Il ne s’agit pas de "transformer" la France, comme l’a répété dimanche le premier ministre, en écho à Emmanuel MACRON. Cette ambition est du registre de la prestidigitation. En revanche, oui, il faut réparer la France. Cela fait trente ans et plus que la nation est maltraitée par ses dirigeants, de droite comme de gauche. Tous se sont convertis, pour faire modernes, à la nouvelle religion des droits de l’homme. Au nom de la non-discrimination et de l’amour de l’Autre, le dogme invite les Occidentaux à s’effacer au profit de remplaçants n’ayant pas l’intention d’imiter des hôtes si benêts. Comme le remarque le professeur Jean-Louis HAROUEL, qui alerte depuis longtemps sur cette nouvelle idéologie humanitariste (1) : "La très vertueuse religion séculière des droits de l’homme trace aux Européens le devoir de disparaître en souriant pour faire place à d’autres peuples et d’autres civilisations". C’est à ce suicide collectif que les dirigeants doivent renoncer. C’est ce qu’exigent ces Français qui n’entendent plus se taire.
Des esprits paresseux ont réduit à une pittoresque jacquerie fiscale la révolte des "gilets jaunes". De fait, le mouvement est parti d’une augmentation des taxes sur les carburants. Ces analystes s’estiment confortés par l’essoufflement des révoltés : l’anniversaire de samedi a attiré dix fois moins de monde (24.000 personnes, dont 4700 à Paris). Pourtant, l’erreur est de croire la parenthèse refermée. C’est ce que laisse comprendre Édouard PHILIPPE, quand il assure que la "volonté de transformer la France est intacte". L’apparente démobilisation vient de l’incapacité des protestataires à formuler une doctrine.
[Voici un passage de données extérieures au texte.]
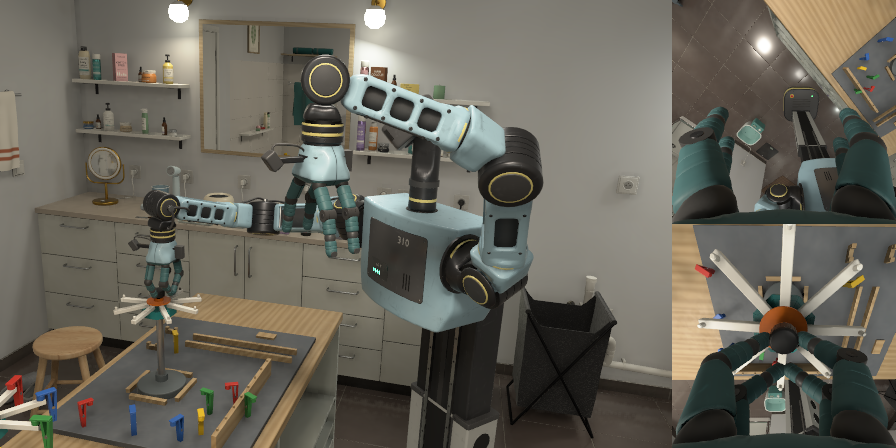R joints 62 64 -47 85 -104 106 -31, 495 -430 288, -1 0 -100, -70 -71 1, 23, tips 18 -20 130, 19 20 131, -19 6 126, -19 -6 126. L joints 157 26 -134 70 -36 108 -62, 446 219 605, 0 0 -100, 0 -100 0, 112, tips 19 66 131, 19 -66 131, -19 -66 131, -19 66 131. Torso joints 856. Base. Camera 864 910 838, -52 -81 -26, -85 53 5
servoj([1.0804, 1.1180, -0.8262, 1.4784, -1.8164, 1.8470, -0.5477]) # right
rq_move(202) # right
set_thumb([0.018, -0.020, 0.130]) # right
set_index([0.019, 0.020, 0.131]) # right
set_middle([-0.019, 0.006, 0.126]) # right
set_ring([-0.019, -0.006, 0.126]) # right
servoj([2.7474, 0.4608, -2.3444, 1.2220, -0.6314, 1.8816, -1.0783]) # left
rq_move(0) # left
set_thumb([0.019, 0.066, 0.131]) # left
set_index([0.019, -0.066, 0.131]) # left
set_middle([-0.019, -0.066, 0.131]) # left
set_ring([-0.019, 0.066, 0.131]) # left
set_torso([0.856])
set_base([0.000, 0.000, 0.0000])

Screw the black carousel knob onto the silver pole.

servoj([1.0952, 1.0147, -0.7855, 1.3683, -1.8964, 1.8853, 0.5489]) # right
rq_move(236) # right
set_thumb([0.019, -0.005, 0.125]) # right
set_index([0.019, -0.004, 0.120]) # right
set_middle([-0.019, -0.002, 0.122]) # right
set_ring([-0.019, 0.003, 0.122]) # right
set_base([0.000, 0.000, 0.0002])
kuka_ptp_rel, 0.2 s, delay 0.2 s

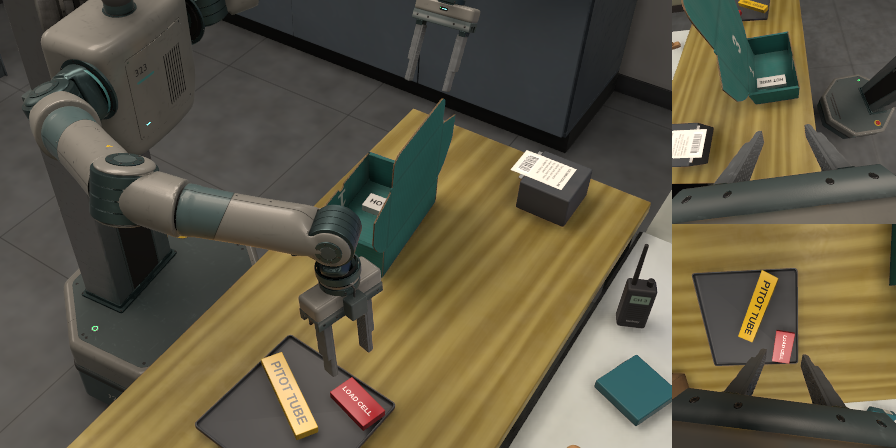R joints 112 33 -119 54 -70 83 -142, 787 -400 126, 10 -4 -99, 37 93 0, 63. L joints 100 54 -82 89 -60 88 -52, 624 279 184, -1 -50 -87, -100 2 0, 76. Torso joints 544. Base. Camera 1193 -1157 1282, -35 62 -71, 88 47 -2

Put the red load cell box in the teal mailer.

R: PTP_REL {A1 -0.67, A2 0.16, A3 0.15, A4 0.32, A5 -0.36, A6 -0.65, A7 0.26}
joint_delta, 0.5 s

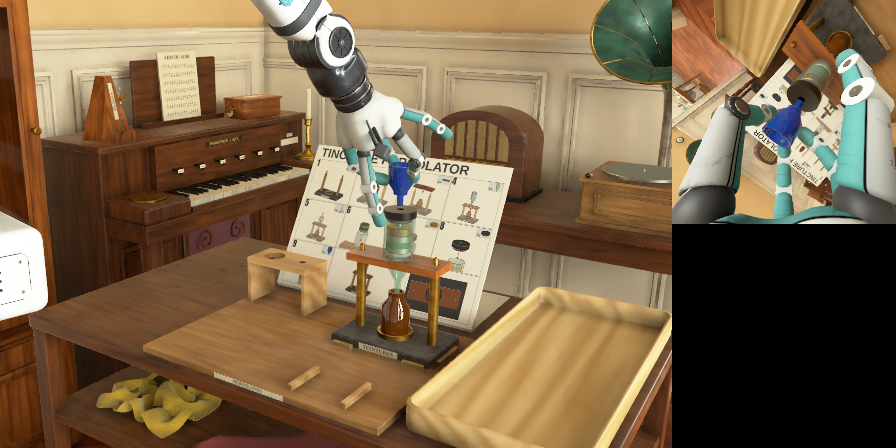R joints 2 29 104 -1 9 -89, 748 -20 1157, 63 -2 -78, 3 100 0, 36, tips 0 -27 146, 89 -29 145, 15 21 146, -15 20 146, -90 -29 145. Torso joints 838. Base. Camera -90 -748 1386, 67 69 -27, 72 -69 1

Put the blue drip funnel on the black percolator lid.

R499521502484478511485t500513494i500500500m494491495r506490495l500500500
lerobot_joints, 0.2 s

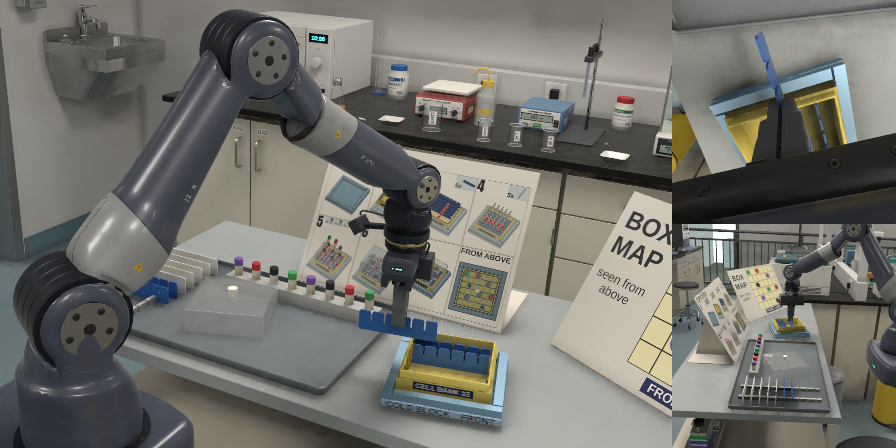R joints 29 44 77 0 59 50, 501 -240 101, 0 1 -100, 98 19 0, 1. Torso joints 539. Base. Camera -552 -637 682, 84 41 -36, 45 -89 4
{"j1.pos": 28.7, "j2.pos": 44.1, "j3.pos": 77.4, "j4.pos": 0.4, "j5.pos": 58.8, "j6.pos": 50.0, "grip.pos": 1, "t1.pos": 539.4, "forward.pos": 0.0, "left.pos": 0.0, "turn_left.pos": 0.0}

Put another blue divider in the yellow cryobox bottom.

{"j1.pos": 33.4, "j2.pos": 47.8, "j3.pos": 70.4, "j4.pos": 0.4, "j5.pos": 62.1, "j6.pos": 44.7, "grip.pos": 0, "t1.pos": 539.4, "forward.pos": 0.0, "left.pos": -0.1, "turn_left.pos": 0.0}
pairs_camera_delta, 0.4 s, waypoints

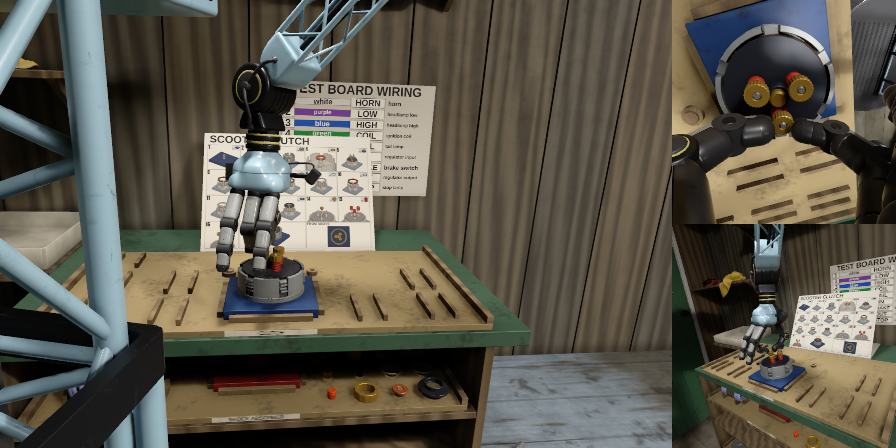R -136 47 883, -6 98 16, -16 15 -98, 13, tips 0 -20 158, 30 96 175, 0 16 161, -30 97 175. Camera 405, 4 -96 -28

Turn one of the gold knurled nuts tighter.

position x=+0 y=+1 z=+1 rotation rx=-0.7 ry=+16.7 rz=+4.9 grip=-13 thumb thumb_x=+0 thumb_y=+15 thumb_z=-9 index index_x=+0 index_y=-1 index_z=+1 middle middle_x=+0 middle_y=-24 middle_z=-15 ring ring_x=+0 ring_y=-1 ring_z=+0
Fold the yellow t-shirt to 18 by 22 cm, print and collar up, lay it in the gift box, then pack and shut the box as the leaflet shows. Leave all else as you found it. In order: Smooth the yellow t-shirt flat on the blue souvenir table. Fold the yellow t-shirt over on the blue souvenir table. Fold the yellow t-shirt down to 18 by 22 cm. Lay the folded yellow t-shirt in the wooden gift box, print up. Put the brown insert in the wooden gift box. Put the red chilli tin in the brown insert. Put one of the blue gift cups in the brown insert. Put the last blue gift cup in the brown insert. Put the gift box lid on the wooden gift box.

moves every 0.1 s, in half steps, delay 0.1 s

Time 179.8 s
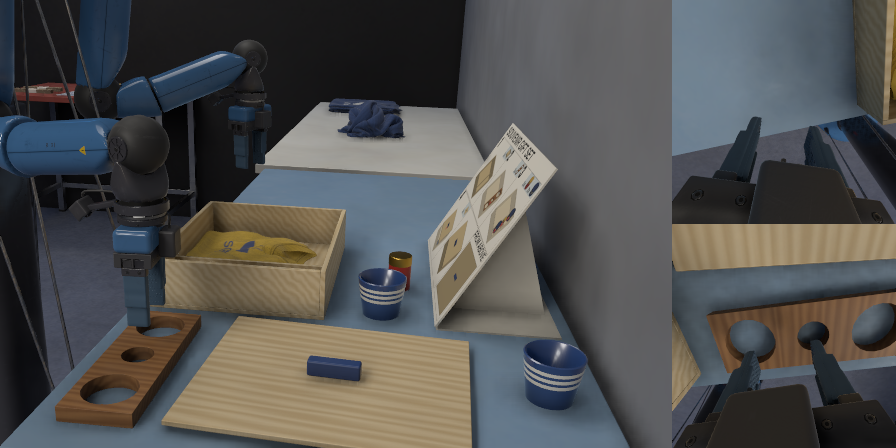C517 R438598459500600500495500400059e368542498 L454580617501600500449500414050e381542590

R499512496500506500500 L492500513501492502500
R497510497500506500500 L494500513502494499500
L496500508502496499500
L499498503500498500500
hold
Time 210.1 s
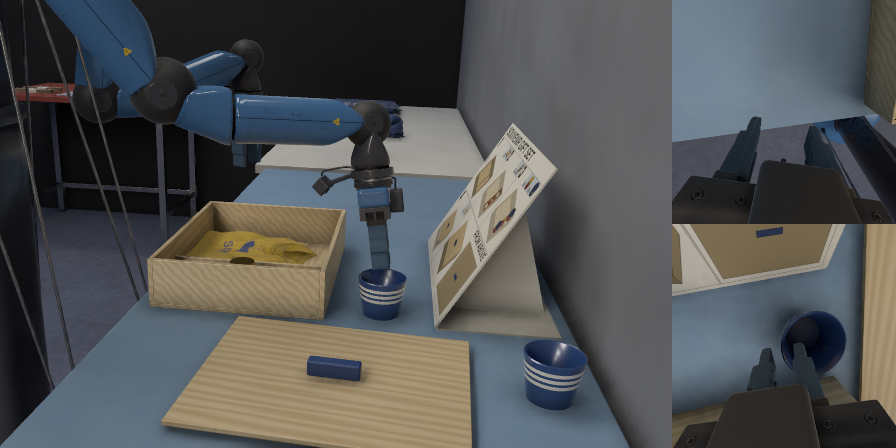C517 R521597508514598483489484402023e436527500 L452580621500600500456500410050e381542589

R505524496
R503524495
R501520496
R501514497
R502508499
Leur recul signe aussi un refus de cautionner l’emprise finale de l’extrême gauche et de ses casseurs. La lutte des classes, que refourguent les orphelins du communisme, n’est pas ce qui structure les Oubliés. À l’origine, les petits patrons, entrepreneurs et employés du privé constituaient le gros des troupes. Ils ont fait comprendre que le désespoir était aussi identitaire.
 
Avis aux bonnes volontés : le nouveau monde est à construire autour de ce qu’il reste de la France abîmée par le progressisme. Constater l’immobilisme qui gagne le gouvernement suffit à se convaincre de l’urgence à changer de système. Le préalable est de protéger le peuple français d’autres blessures. Il a déjà été meurtri par une mondialisation brutale et une idéologie démente qui l’incite à s’auto-détester. La mobilisation du 10 novembre, qui a rassemblé gauchistes et islamistes dans la même haine de la France "raciste" et "islamophobe", a eu le mérite de faire voir les dangers du communautarisme. Il est le cheval de Troie de l’islam guerrier. Or, face à lui, tout espoir de réveil est loin d’être perdu. Même le PS sort de son somnambulisme. Sa rupture avec la stratégie Terra Nova amorce une révolution idéologique. Depuis 2012, le parti suivait les recommandations de ce laboratoire d’idées de la gauche, en flattant l’électorat des cités au détriment de la défense de la laïcité.
Olivier FAURE, le patron du PS, osera-t-il aller au bout de son engagement à défendre "la République laïque" ? Ses prises de position concrètes le diront. Reste que la France a un rôle historique à reprendre, au nom de la liberté, dans la résistance au totalitarisme islamique importé. La soumission de la gauche radicale à des maîtres qui hurlent "Allah Akbar !" est l’aboutissement de décennies de compromissions françaises, justifiées par la dévotion aux droits de l’homme et au politiquement correct. Ce désastre intellectuel et moral, dans lequel Jean-Luc MELENCHON s’est laissé aller, déshonore la nation. Se ranger derrière la lutte contre "l’islamophobie" revient à combattre la laïcité et à justifier le délit de blasphème. Or l’opinion est plus lucide. 71 % des Français pensent que "la religion musulmane cherche à imposer son mode de fonctionnement aux autres" (Le Figaro, 13 novembre). C’est le peuple qui doit choisir le modèle de société pour la France, assimilateur ou multiculturel. Pourquoi pas un référendum ?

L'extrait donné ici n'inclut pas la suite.